Summary: “Then the angel said to them, ‘Do not be afraid, for behold, I bring you good tidings of great joy which will be to all people. For there is born to you this day in the city of David a Saviour, who is Christ the Lord’” Luke 2:10-11.

Theme: The Saviour is born for us

Text: Is. 62:6-12; Titus 3:4-7; Luke. 2:8-20

On this very important evening we have gathered here to join many other people all over the world to remember and celebrate God’s most important and greatest gift to us. On this special evening our hearts should be filled with unspeakable joy and thanksgiving. If the angels could rejoice singing “Glory to God in the highest, and on earth peace to men on whom His favour rests” how about us? We are the ones whom God has favoured; we are the beneficiaries of this great indescribable gift. It is an indescribable gift as it embraces and meets every human need. It is God’s gift of His Son Jesus Christ; a gift too wonderful for words. It is God’s gift of salvation for the whole world. Jesus Christ was born to save us, to reconcile us to the Father, and to deliver us from the kingdom of darkness and bring us into the kingdom of light. He was born to deal with all the consequences of sin, heal us and make us whole to restore our fellowship with God and with one another. For Jesus Christ to be our Saviour meant that He had to leave His throne in glory and come to earth as a man. He was ready to give up all the splendour of His heavenly dwelling place for a place here on earth. He as God was ready to do for us what we are not ready to do for our fellow human beings. Just think about moving and almost all of us have moved during our life. Some people move when they get married and others move because of their jobs or when they find better houses even if it is in the same neighbourhood. But most frequently people move when they build their own houses. Sometimes people also move because they can no longer afford the cost and need a cheaper place. Unfortunately there are many people today without homes. We pass by them everyday on the streets and it has become such a common sight that we are no longer concerned about their plight. Would you give up your home to live under the conditions these people live under just to help them? This was what God did. God left His home and came to live among us. He took on flesh and became one of us.

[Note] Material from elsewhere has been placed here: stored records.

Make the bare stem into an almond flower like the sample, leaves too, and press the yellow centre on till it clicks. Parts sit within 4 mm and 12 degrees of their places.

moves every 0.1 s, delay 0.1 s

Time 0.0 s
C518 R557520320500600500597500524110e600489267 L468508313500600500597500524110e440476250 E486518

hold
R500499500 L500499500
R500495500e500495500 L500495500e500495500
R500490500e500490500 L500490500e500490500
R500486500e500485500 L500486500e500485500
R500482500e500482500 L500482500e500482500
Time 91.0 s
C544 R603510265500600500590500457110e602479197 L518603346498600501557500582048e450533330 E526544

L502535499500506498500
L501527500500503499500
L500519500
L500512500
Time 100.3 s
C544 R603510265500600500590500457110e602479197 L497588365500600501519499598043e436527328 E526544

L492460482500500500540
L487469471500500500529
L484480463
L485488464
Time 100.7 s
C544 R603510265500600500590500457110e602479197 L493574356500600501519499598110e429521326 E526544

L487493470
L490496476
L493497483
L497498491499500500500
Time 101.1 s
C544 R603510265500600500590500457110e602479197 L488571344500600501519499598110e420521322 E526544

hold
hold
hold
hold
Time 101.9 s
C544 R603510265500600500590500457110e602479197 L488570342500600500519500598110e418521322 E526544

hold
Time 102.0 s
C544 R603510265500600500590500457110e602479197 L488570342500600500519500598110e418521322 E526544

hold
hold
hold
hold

God had to become one of us because we needed a Saviour. When God created man he was a perfect being and it was God’s intention for him to stay that way. But God gave man, created in His own image, a free will to make his own decisions. He was placed in a perfect environment called the Garden of Eden and given only one commandment to obey - not to eat of the tree of the knowledge of good and evil. Adam, the father of us all, chose to disobey that one commandment and through Eve, he rebelled and sinned against God. By choosing to depend on themselves was to reject the sovereignty and authority of God and God gave them the independence they wanted; an independence that separated them from their source of life. They, not God, were the cause of the separation. Their sin not only affected themselves, but it affected the world and even the whole Universe. Yet God promised salvation, deliverance and the restoration of true peace. God in the moment of man’s failure, promised a Saviour. He promised one who would undo the effects of sin and restore peace with God.

Christ came into the world for the salvation of all mankind. How amazed the angels must have been when they saw the Creator born as a creature, the Word coming as a speechless baby, completely dependent on others so that man could be reconciled to God? As the Lamb of God He was born in a stable and the first ones to hear the news were shepherds in the field. Perhaps these shepherds were caring for the flocks that would provide the sacrifices for the temple services and it was their duty to inspect the sacrificial lambs and make sure they were without blemish. The Lamb of God, born of the Virgin Mary, was without blemish, the perfect sacrifice for the salvation of the world. Our reconciliation with God is the basis of our peace. The Jewish word for peace, shalom, means well-being, health, prosperity, security, soundness and completeness. Shalom was what the people needed as life was difficult at that time just as it is today. Taxes and unemployment were high, morals were deteriorating and they were under foreign occupation. Roman law, Greek philosophy and even Jewish religion could not meet the needs of men’s hearts. So God sent His Son, the only one who could meet that need. Jesus gave up eternity to come to a hostile earth so that we could be reconciled to God and experience peace. As we celebrate Christmas have we been reconciled to God? Have we invited Christ into our hearts? Today is a day of great joy. Let us welcome Jesus Christ, our Saviour, into our hearts and into our lives.